[cedet-semantic] Wisent vs. Bovinate; -flex vs. -lex
Brought to you by:
zappo
|
From: Joseph K. <ki...@ac...> - 2003-10-13 13:21:07
|
Hi all,
I've been trying to get a semantic-based parser to work for the PVS
language for some time now. As I watch work on CEDET-related project
charge forward, and as often Wisent is suggested for new developers
and grammars, I decided to give it a whirl.
I find the state of the documentation and source quite confusing at
times (most of the time). This has led me to a partial understanding
of how semantic and wisent fit together.
My state at the moment:
o I have a Wisent-based grammar for PVS written.
It has basic lambda actions written for most important rules.
It has what I consider a reasonable set of conflicts (i.e., walking
the state transition table by-hand through the rules with conflicts
seems to do the right thing).
o I have tested semantic-flex to determine that I am getting the
correct token stream from the semantic (f)lexer (*). This stream
looks fine; all keywords are returned as such, punctuation is good,
etc.
o I have started to debug rules in a bottom-up fashion.
I set a single %start rule, "testrule". testrule refers to a single
'leaf' rule that I wish to test. Some of these leaf rules work
fine, when testing with semantic-show-unmatched-syntax-mode, some
partially work, and some do not work at all.
I believe my current problem must come down to the scanning (**)
process (conversion of semantic-flex results to a wisent-based
form).
o I have defined multi-character <punctuation> tokens as nearly all
of the example wisent grammars do. E.g.,
%token <punctuation> COLON_EQ ":="
I presume that the wisent-flex is supposed to properly convert
semantic-flex single-character punctuation sequences into
multi-character punctuation tokens for wisent?
How can I test this? Perhaps something equivalent to
(setq lex-result (semantic-flex (point-min) (point-max) 0 500))
o If I edebug trace the behavior of bovinate, wisent-parse-region (!)
is called rather than wisent-parse-stream. Compiling my grammar
results in a *-install-parser function that uses
semantic-install-function-overrides to install a stream-based
parser, like all of the included wisent grammars.

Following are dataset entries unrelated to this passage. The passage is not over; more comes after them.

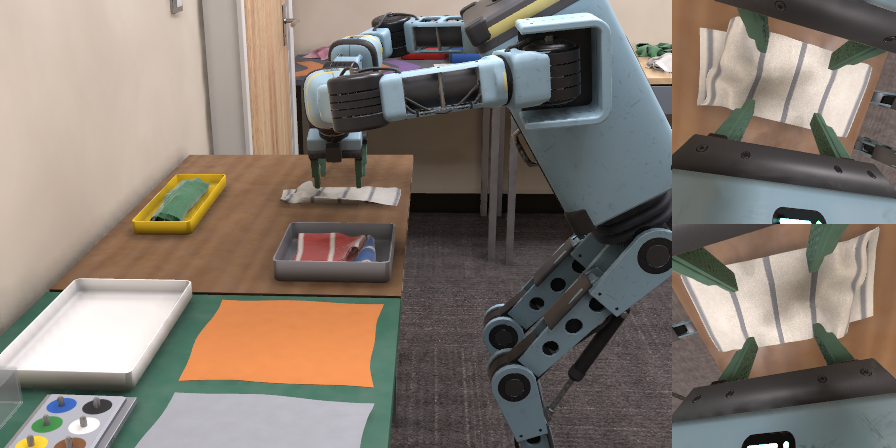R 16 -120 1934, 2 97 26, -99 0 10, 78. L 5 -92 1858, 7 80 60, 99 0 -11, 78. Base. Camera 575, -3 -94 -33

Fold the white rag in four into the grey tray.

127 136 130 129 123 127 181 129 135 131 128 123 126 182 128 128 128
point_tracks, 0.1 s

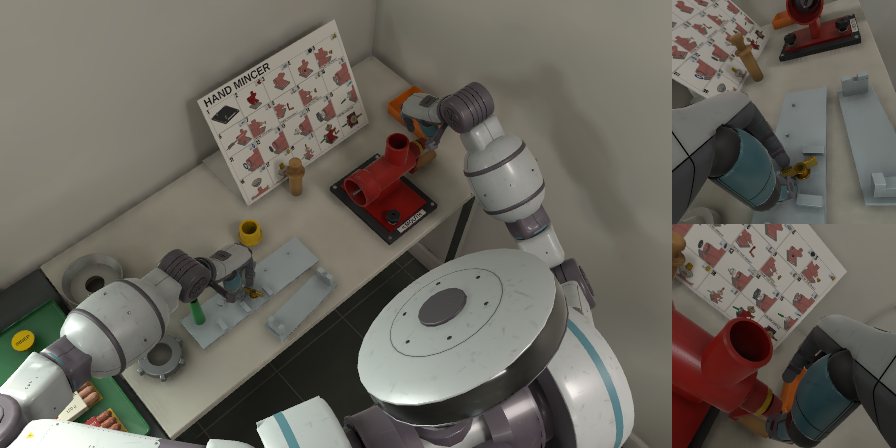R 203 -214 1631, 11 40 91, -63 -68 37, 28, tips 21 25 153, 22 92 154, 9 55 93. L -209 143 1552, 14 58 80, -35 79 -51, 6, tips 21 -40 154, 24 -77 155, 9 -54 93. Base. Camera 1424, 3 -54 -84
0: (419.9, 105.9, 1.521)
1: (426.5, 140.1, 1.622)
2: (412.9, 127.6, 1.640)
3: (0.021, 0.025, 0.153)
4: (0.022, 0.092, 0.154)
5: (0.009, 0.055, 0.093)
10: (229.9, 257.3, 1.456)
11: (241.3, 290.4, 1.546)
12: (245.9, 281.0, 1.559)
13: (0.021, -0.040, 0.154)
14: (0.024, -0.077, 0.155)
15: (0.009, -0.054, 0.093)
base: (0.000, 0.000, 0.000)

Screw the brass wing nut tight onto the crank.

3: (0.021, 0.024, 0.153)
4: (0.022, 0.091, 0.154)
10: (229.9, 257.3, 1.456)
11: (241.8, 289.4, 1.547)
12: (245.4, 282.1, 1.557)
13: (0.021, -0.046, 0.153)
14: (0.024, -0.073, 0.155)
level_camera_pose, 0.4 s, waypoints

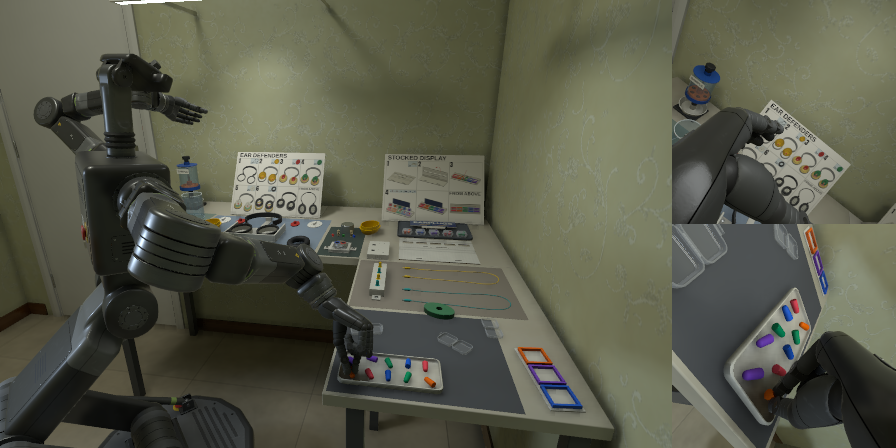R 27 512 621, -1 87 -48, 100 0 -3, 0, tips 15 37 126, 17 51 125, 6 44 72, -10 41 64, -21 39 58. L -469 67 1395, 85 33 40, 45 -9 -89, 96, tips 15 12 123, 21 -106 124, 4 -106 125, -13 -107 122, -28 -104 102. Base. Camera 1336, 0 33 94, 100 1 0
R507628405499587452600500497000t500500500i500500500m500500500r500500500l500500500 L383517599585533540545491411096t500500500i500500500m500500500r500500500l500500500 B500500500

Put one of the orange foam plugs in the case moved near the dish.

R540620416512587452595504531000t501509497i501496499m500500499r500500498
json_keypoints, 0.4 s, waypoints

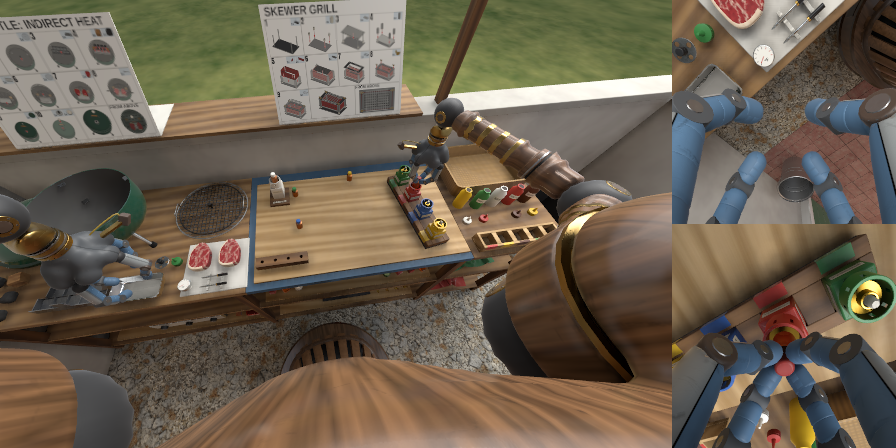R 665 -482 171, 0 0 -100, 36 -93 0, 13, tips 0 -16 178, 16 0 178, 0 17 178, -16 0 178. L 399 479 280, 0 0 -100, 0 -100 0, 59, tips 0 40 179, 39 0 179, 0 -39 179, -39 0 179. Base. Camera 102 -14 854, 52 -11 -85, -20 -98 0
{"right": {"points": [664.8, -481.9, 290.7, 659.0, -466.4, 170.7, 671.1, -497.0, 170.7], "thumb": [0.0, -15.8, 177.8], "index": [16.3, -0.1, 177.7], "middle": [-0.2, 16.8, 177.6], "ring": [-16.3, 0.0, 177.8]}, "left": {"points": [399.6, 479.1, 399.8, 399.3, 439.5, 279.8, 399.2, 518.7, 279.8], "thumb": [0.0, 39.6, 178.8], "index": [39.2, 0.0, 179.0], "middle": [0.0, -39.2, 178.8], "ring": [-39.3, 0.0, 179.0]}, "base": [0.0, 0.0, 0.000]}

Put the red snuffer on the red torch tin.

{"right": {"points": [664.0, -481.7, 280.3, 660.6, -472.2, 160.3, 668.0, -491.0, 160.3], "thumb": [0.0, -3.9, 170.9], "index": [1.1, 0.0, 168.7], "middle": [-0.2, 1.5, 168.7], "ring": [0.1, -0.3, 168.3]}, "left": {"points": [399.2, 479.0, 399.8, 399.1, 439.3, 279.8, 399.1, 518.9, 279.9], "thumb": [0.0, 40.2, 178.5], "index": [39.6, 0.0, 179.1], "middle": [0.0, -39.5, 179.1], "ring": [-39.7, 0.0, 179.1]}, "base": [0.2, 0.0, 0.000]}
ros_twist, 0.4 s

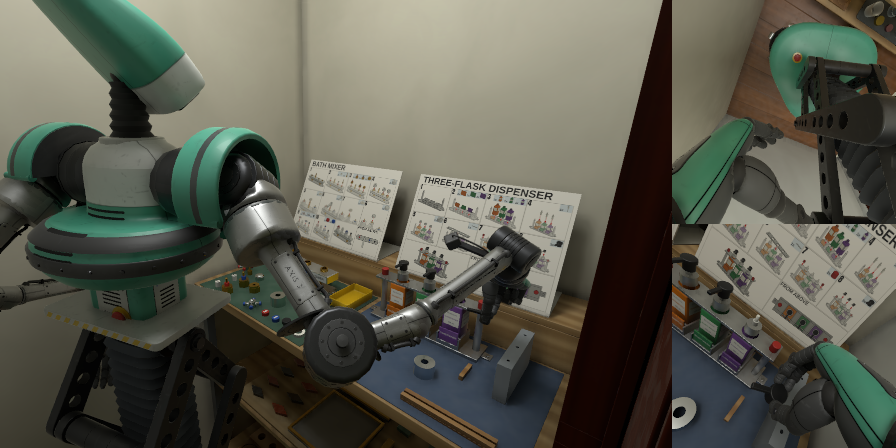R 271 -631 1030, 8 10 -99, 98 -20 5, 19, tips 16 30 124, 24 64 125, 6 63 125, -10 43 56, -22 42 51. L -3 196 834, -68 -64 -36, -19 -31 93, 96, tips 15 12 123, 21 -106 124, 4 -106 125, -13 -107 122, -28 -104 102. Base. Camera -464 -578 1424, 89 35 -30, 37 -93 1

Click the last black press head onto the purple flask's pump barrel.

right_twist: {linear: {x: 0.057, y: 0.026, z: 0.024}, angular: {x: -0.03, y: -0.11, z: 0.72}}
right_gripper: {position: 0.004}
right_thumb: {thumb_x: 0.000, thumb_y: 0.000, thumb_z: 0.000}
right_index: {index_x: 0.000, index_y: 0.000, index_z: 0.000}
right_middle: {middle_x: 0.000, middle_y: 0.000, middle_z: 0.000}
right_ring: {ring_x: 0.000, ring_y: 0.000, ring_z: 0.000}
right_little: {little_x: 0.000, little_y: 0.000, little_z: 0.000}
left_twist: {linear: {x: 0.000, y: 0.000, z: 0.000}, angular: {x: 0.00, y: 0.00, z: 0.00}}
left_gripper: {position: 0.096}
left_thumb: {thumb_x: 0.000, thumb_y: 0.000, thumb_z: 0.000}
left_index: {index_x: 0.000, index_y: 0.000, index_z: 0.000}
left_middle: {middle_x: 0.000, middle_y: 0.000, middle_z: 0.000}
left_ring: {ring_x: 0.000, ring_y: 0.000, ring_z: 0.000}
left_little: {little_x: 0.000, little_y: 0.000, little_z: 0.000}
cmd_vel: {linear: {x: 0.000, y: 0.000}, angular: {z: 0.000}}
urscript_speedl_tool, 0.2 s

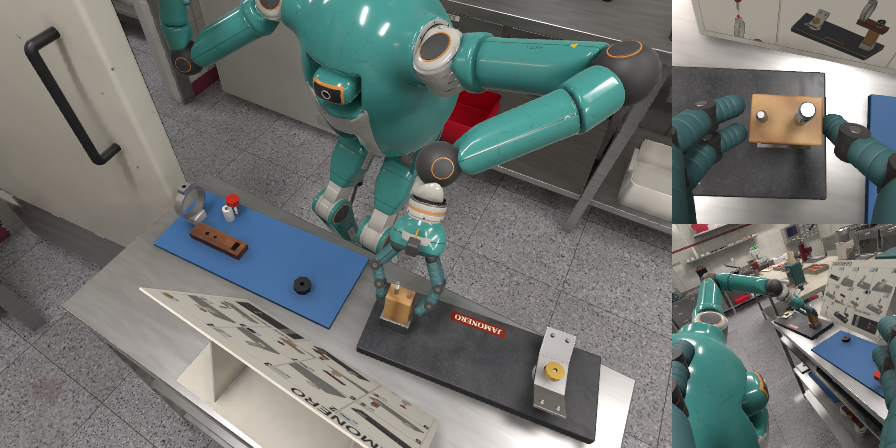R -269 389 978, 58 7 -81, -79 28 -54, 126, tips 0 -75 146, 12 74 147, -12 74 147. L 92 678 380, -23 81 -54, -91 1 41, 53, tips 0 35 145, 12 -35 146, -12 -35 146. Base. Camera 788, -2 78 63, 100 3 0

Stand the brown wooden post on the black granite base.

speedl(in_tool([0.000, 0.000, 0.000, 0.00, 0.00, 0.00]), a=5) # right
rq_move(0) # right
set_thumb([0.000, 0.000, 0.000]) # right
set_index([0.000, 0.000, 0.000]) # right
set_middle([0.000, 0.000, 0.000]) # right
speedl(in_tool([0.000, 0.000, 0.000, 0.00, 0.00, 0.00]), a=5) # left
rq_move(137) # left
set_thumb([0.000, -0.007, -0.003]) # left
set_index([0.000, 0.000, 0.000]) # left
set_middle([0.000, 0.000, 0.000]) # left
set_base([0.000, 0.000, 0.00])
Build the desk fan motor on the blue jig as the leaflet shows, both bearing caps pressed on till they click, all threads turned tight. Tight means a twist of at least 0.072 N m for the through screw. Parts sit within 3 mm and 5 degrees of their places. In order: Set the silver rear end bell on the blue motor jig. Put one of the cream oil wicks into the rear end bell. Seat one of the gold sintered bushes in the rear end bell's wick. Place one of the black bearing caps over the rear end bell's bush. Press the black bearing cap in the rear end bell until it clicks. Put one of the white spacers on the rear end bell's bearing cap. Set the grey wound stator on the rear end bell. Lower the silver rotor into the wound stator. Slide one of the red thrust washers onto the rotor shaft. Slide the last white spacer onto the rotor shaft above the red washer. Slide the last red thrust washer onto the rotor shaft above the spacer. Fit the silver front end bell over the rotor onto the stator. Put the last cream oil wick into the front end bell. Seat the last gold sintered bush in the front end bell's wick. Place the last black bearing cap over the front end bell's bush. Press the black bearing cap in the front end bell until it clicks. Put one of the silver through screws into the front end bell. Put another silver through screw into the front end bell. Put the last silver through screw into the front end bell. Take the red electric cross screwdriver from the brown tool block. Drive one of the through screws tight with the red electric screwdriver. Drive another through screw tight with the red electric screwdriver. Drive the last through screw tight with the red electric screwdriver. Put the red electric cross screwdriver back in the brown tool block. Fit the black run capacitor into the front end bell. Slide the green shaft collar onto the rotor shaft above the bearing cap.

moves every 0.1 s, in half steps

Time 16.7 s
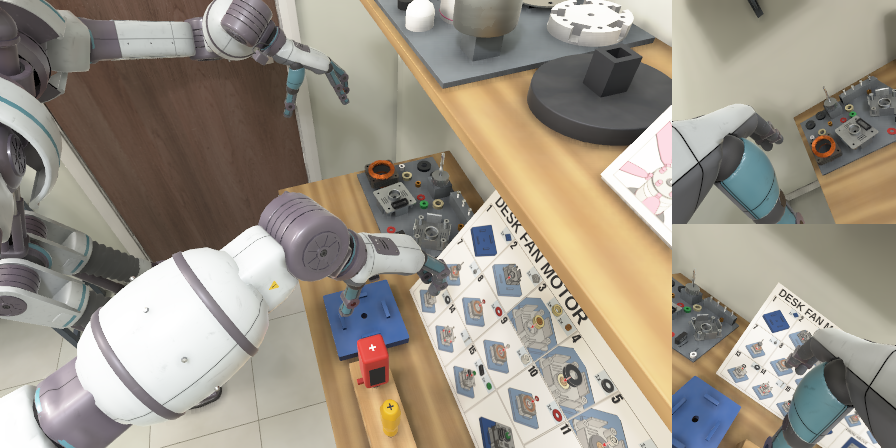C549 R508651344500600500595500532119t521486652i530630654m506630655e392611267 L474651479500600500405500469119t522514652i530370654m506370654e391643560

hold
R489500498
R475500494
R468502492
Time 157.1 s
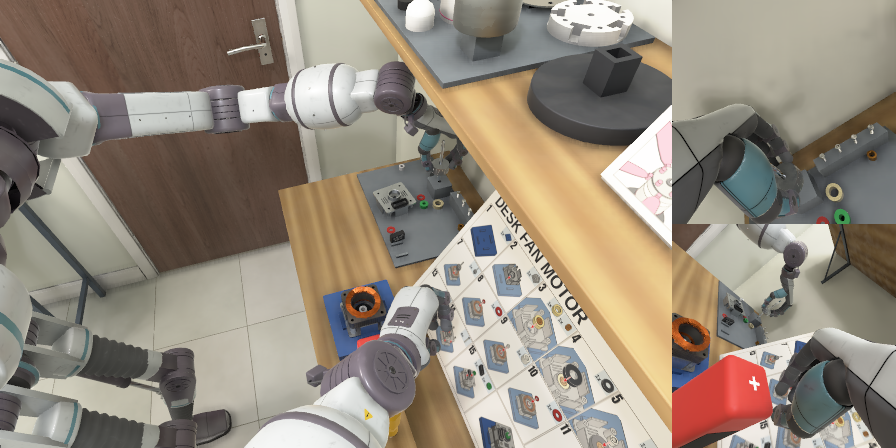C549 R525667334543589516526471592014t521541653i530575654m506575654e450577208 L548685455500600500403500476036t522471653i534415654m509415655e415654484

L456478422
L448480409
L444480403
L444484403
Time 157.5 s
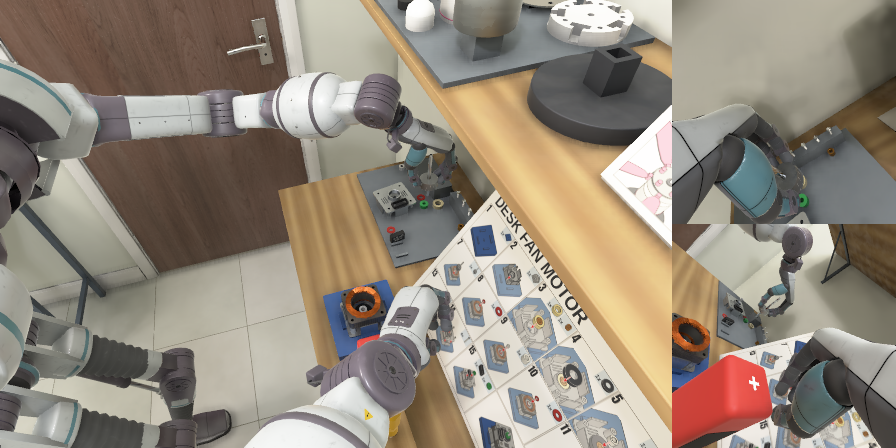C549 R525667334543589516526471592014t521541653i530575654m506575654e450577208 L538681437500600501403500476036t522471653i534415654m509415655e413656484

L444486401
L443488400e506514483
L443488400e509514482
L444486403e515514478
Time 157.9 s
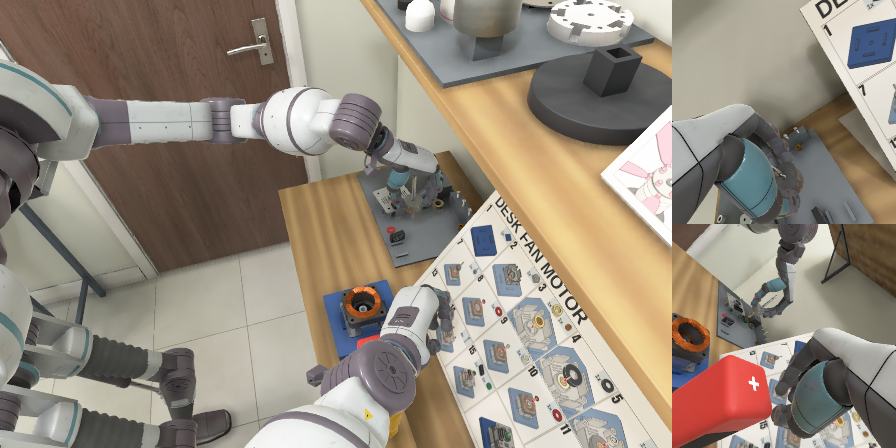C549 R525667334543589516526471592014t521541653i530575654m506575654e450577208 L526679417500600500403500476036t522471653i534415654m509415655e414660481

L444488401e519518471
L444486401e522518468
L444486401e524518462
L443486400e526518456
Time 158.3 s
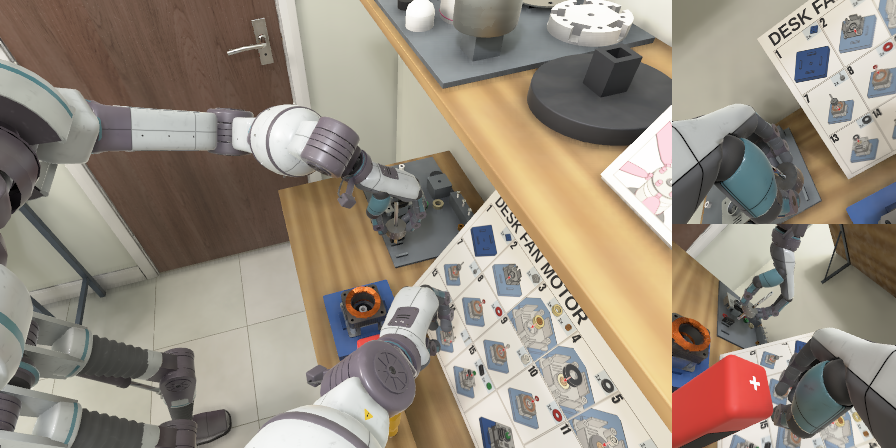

Why is the compiler generating a stream-based parser? When I run
bovinate it tries to use the region-based parser (which is,
according to the docs, mutually exclusive), and thus the parser
falls back to the default wisent parser.
o Running bovinate always results in nil.
Here is an example of a leaf rule that works fine:
formulaname : AXIOM | CHALLENGE | CLAIM | CONJECTURE | COROLLARY
| FACT | FORMULA | LAW | LEMMA | OBLIGATION
| POSTULATE | PROPOSITION | SUBLEMMA | THEOREM ;
Note that consists entirely of keywords (symbols).
Here is a rule that partially works:
unaryop : NOT | TILDE | LBRACK_RBRACK | LT_GT | UMINUS ;
The "NOT" works, but the other options do not. TILDE is the
single-character punctuation '~', LBRACK_RBRACK is defined as the
double character punctuation "[]", but will (also?) be matched as a
semantic-list as I'm parsing with a scanner (!) depth of 0, LT_GT is
the double character punctuation "<>", and UMINUS is <punctuation>
"-*-" and is meant to be used as an illegal token sequence to provide
a placeholder for unary minus's precedence and nonassociativity.
Obviously, if I cannot get even the most simple rule to work, I have
no hope in debugging the full grammar.
The current grammar is available at
<http://kind.cs.kun.nl/~kiniry/tmp/pvs.wy>
if someone has interest, expertise, and generosity.
Thanks!
Joe Kiniry
--
Joseph R. Kiniry ID 78860581 ICQ 4344804
SOS Group, University of Nijmegen http://www.cs.kun.nl/~kiniry/
KindSoftware, LLC http://www.kindsoftware.com/
Board Chair: NICE http://www.eiffel-nice.org/
--
(*) One primary source of confusion is the hugely overloaded set of
terms used for these products. -lex- vs. -flex-, "semantic"
vs. "bovinate" etc.
(**) This term is used to avoid this whole lex vs. flex craziness.
|